3.3. Direction Encoding Methods

After the directional vectors are converted into a sinusoidal pattern, they need to be represented in a format conducive to network processing. The accurate encoding of directional data is essential across various disciplines, including neuroscience research, autonomous robotics, and immersive virtual reality experiences [41]. Therefore, we propose a novel encoding method specifically designed to process directional information in neural models. This method addresses the core limitations of existing approaches, enhancing their effectiveness and adaptability in the representation of neural signals.

Our encoding methodology, the range-number encoder (RNencoder), employs a precise mathematical framework to convert continuous sinusoidal signals into discrete binary representations. This innovative approach addresses a core challenge in neural computation: representing continuous analog signals in a format that preserves essential information while remaining compatible with discrete neural processing systems.

The RNencoder uses a specialized mapping strategy to convert real numbers within the range of 0–N into binary sequences.
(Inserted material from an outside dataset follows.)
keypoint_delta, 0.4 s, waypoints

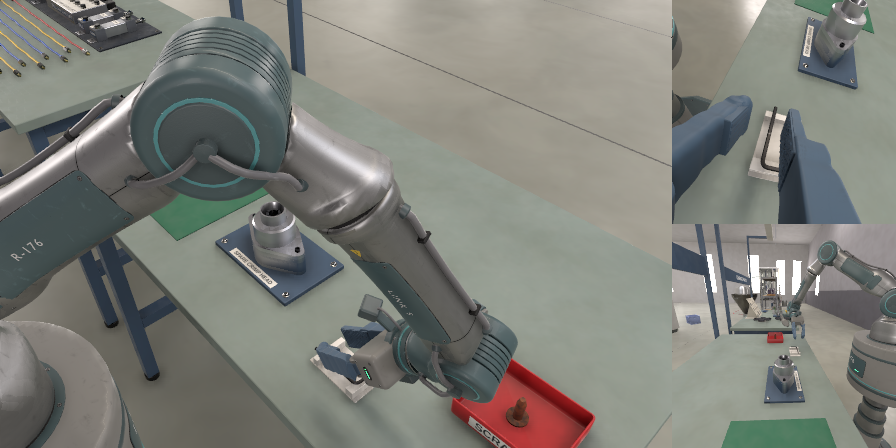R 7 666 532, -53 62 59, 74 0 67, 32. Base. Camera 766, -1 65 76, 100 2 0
The value of N is typically set equal to the magnitude of the vector $\mathrm{r}$. For an input value $\mathrm{x}\in [0,N]$, the encoding function $E(x)$ produces an M-dimensional binary vector, where M = kN, and k is the scaling factor:

$$E(x)=[b_1,b_2,\dots ,b_M], where b_i\in \left\{0,1\right\},$$

(8)

The binary elements are determined by:

$$b_i=\left\{\begin{array}{c}1, i\le round(x)\\ 0, otherwise \end{array}\right\},$$

(9)

The encoding process can be visualized as a mapping from a continuous domain to a discrete binary space:

$$[0,N]\to [0,M]\to {\{0,1\}}^M,$$

(10)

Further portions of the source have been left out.